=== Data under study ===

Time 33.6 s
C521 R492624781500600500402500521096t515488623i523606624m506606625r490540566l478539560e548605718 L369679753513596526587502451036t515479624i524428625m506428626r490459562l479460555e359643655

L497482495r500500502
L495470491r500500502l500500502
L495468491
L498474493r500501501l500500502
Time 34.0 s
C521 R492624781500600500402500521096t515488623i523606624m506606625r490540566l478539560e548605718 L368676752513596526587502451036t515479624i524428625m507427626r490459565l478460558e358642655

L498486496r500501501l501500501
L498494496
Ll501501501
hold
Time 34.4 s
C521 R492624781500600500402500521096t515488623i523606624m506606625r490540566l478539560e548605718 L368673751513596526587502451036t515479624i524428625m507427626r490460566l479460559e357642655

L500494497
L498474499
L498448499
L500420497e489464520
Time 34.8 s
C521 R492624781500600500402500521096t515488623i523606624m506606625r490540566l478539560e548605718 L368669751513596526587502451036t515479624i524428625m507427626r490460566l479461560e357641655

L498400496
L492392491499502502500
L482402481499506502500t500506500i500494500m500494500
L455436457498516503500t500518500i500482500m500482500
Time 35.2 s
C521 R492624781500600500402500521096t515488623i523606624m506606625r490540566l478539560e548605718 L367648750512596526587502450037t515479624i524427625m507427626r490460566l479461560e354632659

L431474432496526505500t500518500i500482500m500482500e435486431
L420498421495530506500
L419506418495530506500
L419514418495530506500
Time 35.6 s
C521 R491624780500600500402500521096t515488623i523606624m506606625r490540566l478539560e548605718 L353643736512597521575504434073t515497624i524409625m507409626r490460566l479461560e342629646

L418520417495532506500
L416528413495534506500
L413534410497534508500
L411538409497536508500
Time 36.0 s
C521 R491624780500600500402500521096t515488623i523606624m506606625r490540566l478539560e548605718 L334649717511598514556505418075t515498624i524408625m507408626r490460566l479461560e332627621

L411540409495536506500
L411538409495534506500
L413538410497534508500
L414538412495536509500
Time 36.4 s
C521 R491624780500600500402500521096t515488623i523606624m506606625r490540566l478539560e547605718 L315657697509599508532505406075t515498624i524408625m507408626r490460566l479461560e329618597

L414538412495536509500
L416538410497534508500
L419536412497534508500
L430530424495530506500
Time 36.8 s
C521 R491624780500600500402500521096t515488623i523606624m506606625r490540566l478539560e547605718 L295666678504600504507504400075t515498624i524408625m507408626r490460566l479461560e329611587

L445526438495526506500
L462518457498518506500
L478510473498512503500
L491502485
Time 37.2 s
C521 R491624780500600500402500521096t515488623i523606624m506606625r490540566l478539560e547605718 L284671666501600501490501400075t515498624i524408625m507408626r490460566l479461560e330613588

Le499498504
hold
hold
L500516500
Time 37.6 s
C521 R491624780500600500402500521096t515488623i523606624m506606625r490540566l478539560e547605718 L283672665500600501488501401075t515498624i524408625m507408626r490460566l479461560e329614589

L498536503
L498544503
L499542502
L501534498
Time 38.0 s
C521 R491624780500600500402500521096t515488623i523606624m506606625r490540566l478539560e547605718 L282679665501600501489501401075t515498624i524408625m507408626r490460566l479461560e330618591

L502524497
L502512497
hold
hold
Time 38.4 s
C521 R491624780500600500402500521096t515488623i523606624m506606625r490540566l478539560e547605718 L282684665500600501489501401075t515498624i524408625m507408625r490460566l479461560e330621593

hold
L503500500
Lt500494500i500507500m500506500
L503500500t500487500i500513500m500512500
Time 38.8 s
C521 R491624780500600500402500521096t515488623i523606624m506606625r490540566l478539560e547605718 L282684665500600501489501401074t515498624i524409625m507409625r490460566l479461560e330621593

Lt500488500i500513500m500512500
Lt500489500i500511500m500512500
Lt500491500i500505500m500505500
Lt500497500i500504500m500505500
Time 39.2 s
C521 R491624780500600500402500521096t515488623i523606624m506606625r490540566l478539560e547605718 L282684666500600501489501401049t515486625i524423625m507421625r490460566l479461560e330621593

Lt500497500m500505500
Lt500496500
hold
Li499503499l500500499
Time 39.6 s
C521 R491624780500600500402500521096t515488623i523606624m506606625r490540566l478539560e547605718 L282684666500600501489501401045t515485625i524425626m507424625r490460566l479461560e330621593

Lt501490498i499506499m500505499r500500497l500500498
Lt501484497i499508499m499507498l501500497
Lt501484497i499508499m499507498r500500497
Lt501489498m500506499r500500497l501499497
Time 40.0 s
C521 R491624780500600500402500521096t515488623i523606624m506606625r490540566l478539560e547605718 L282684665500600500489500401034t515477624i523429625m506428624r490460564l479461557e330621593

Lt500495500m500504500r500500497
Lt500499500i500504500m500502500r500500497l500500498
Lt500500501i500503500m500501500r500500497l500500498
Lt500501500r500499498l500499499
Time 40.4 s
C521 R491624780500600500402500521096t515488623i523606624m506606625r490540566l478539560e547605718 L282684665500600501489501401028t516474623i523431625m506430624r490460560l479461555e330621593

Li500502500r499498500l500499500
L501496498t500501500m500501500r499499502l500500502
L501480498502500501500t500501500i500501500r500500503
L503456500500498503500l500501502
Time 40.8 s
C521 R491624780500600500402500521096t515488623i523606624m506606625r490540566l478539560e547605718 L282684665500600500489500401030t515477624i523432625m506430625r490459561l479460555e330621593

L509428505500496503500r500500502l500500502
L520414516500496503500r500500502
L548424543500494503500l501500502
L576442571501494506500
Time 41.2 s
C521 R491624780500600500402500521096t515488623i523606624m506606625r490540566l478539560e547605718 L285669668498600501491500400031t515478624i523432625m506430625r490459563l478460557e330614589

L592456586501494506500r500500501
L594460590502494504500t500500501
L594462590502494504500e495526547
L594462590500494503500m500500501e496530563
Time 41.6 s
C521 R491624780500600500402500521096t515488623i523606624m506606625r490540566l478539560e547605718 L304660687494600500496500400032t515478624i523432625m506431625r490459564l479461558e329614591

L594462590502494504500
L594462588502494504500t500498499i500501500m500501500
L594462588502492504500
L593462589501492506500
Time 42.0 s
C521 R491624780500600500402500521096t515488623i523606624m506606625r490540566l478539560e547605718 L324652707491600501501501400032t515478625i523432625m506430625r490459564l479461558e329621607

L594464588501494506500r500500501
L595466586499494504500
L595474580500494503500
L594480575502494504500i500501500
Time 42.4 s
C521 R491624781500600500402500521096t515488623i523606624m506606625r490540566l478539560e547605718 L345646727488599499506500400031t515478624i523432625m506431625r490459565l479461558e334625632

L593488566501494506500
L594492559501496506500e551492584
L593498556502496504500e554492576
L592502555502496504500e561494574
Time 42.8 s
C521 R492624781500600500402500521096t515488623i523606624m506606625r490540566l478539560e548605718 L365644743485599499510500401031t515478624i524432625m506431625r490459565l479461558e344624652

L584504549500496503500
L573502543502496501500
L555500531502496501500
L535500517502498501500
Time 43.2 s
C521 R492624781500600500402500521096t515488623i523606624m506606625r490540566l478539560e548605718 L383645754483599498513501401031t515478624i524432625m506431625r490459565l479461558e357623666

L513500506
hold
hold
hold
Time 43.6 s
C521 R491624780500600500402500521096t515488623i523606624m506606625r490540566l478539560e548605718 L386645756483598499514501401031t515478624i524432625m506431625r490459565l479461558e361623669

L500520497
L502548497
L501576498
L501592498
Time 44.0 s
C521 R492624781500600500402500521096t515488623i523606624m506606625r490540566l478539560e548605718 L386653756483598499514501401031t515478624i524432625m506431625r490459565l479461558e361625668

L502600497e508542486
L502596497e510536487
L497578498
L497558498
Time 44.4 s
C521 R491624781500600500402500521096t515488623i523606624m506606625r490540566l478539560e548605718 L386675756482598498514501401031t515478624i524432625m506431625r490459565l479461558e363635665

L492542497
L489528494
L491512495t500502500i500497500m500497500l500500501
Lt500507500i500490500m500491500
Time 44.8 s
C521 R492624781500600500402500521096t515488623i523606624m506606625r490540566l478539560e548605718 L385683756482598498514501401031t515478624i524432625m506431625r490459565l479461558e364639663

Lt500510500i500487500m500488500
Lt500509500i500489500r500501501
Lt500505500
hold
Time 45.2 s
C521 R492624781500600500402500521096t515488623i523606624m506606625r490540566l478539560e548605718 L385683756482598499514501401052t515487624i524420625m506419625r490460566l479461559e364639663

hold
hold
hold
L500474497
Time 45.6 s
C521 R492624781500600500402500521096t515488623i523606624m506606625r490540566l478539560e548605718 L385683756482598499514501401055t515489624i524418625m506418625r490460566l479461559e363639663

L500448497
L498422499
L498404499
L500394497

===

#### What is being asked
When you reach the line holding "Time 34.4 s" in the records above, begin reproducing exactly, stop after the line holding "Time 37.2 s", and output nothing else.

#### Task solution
Time 34.4 s
C521 R492624781500600500402500521096t515488623i523606624m506606625r490540566l478539560e548605718 L368673751513596526587502451036t515479624i524428625m507427626r490460566l479460559e357642655

L500494497
L498474499
L498448499
L500420497e489464520
Time 34.8 s
C521 R492624781500600500402500521096t515488623i523606624m506606625r490540566l478539560e548605718 L368669751513596526587502451036t515479624i524428625m507427626r490460566l479461560e357641655

L498400496
L492392491499502502500
L482402481499506502500t500506500i500494500m500494500
L455436457498516503500t500518500i500482500m500482500
Time 35.2 s
C521 R492624781500600500402500521096t515488623i523606624m506606625r490540566l478539560e548605718 L367648750512596526587502450037t515479624i524427625m507427626r490460566l479461560e354632659

L431474432496526505500t500518500i500482500m500482500e435486431
L420498421495530506500
L419506418495530506500
L419514418495530506500
Time 35.6 s
C521 R491624780500600500402500521096t515488623i523606624m506606625r490540566l478539560e548605718 L353643736512597521575504434073t515497624i524409625m507409626r490460566l479461560e342629646

L418520417495532506500
L416528413495534506500
L413534410497534508500
L411538409497536508500
Time 36.0 s
C521 R491624780500600500402500521096t515488623i523606624m506606625r490540566l478539560e548605718 L334649717511598514556505418075t515498624i524408625m507408626r490460566l479461560e332627621

L411540409495536506500
L411538409495534506500
L413538410497534508500
L414538412495536509500
Time 36.4 s
C521 R491624780500600500402500521096t515488623i523606624m506606625r490540566l478539560e547605718 L315657697509599508532505406075t515498624i524408625m507408626r490460566l479461560e329618597

L414538412495536509500
L416538410497534508500
L419536412497534508500
L430530424495530506500
Time 36.8 s
C521 R491624780500600500402500521096t515488623i523606624m506606625r490540566l478539560e547605718 L295666678504600504507504400075t515498624i524408625m507408626r490460566l479461560e329611587

L445526438495526506500
L462518457498518506500
L478510473498512503500
L491502485
Time 37.2 s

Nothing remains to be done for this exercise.